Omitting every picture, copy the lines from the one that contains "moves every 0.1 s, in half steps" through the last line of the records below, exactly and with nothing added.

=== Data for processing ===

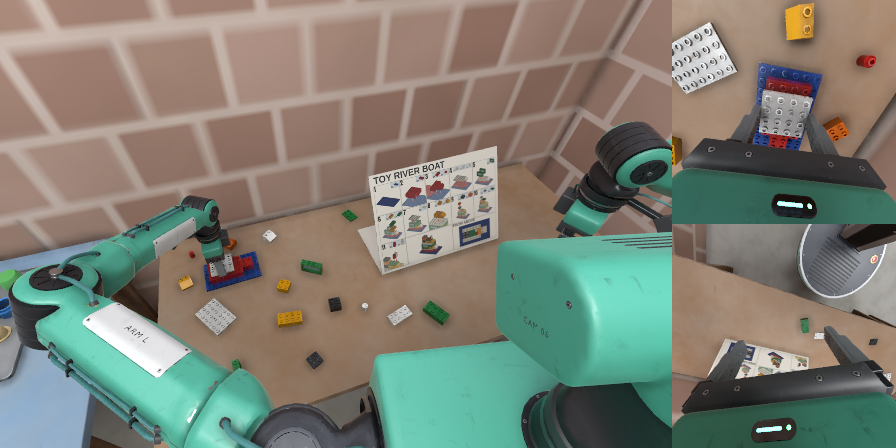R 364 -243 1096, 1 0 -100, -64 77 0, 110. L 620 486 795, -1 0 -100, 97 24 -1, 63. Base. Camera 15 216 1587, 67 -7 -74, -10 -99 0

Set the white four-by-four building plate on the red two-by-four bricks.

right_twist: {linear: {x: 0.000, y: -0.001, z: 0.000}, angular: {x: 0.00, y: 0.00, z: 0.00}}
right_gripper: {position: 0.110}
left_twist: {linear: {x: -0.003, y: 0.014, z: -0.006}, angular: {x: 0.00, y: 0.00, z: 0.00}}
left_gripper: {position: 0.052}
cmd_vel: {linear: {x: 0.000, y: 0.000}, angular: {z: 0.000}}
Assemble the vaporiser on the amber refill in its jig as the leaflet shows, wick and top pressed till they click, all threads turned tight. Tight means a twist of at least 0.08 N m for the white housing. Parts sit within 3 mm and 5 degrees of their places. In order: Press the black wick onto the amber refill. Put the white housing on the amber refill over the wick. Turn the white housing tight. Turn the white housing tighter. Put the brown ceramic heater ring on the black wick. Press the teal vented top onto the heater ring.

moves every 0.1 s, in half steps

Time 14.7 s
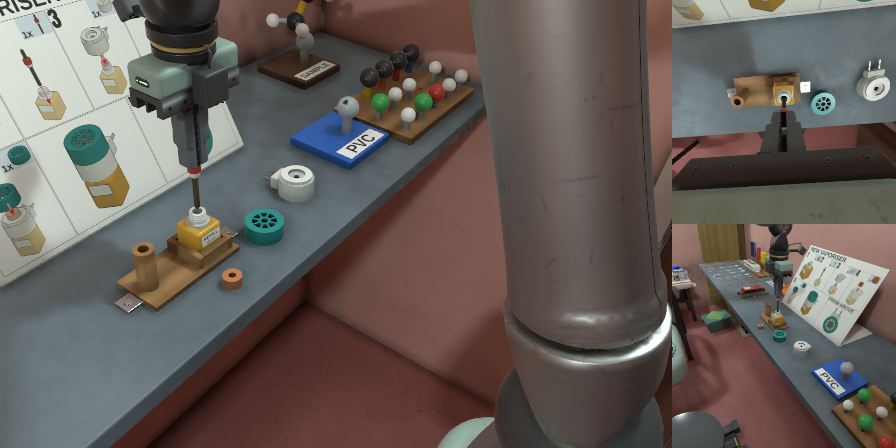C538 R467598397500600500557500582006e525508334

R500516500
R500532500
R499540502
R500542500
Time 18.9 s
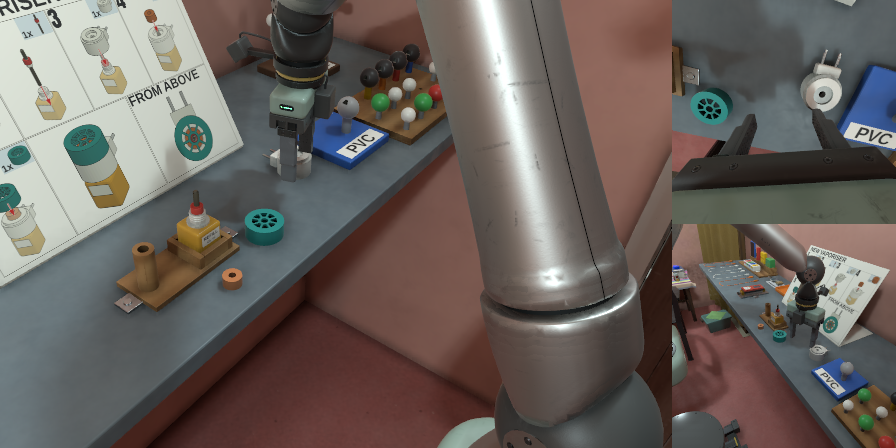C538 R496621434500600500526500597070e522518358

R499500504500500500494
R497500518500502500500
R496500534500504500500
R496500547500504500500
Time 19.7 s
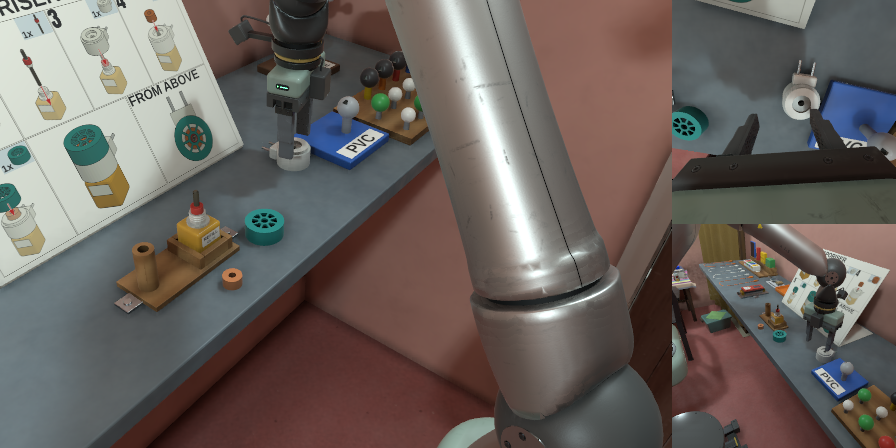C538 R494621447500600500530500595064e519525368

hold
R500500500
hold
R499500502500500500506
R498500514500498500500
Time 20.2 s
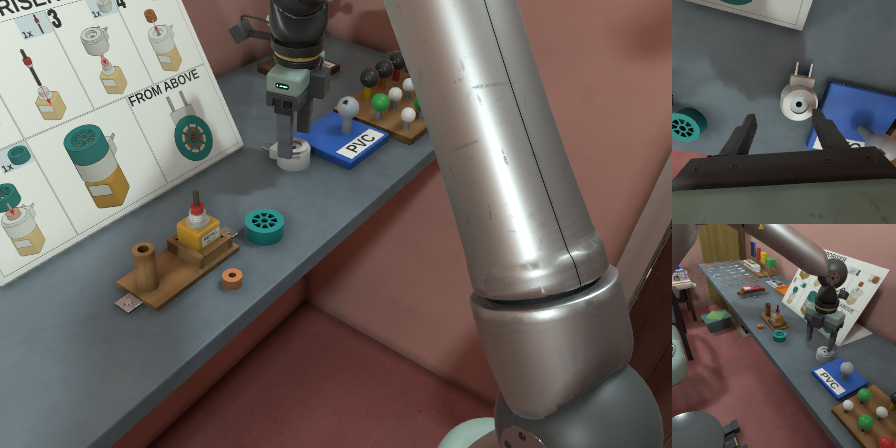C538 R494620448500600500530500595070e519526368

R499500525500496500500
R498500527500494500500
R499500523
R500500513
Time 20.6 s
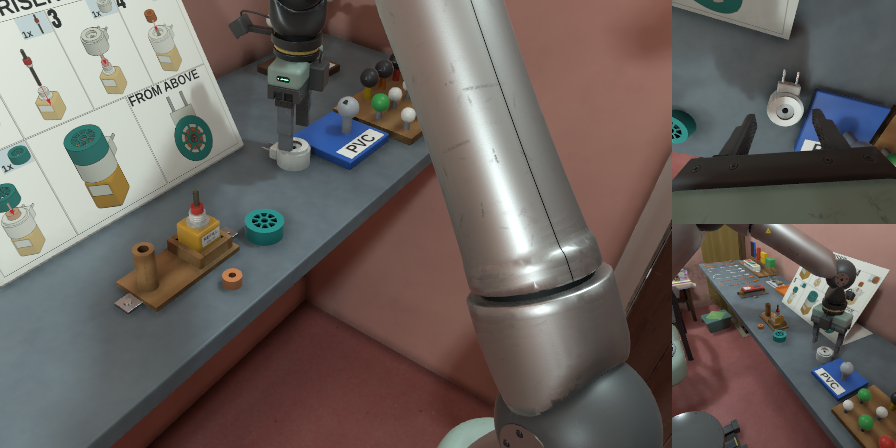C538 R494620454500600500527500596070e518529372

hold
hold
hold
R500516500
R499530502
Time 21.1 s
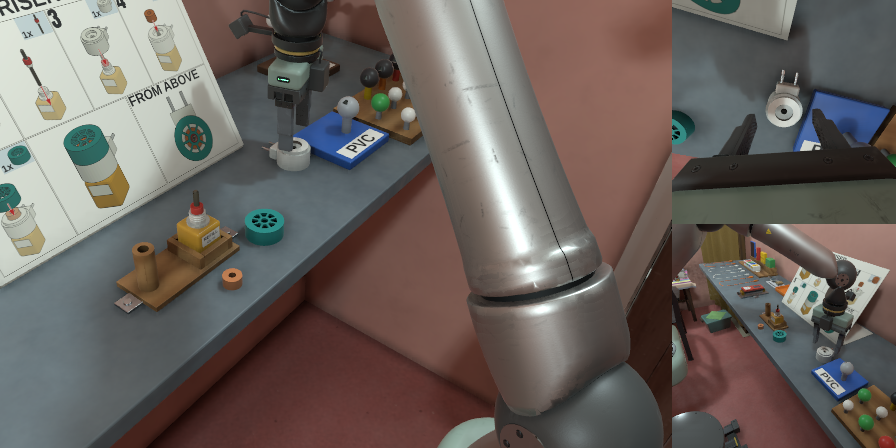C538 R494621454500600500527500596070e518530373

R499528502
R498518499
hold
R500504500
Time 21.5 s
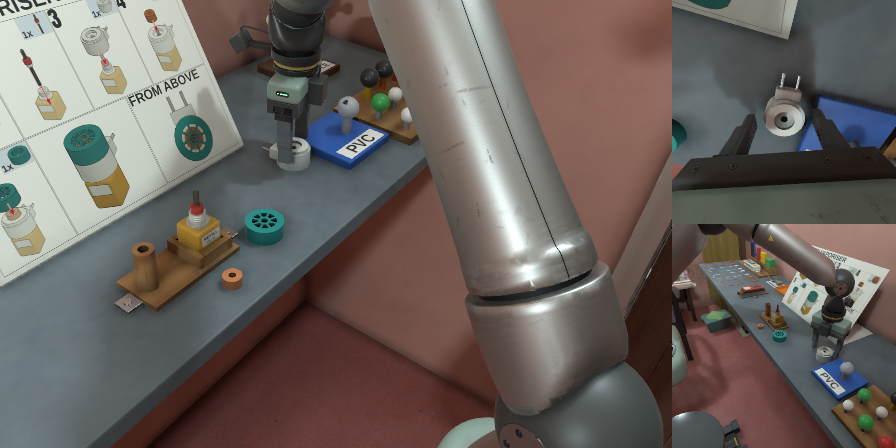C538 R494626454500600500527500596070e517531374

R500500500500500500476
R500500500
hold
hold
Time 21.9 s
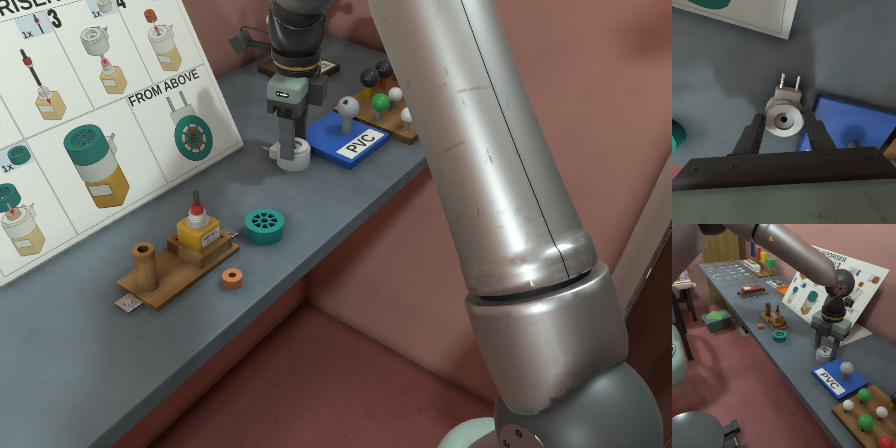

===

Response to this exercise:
moves every 0.1 s, in half steps

Time 14.7 s
C538 R467598397500600500557500582006e525508334

R500516500
R500532500
R499540502
R500542500
Time 18.9 s
C538 R496621434500600500526500597070e522518358

R499500504500500500494
R497500518500502500500
R496500534500504500500
R496500547500504500500
Time 19.7 s
C538 R494621447500600500530500595064e519525368

hold
R500500500
hold
R499500502500500500506
R498500514500498500500
Time 20.2 s
C538 R494620448500600500530500595070e519526368

R499500525500496500500
R498500527500494500500
R499500523
R500500513
Time 20.6 s
C538 R494620454500600500527500596070e518529372

hold
hold
hold
R500516500
R499530502
Time 21.1 s
C538 R494621454500600500527500596070e518530373

R499528502
R498518499
hold
R500504500
Time 21.5 s
C538 R494626454500600500527500596070e517531374

R500500500500500500476
R500500500
hold
hold
Time 21.9 s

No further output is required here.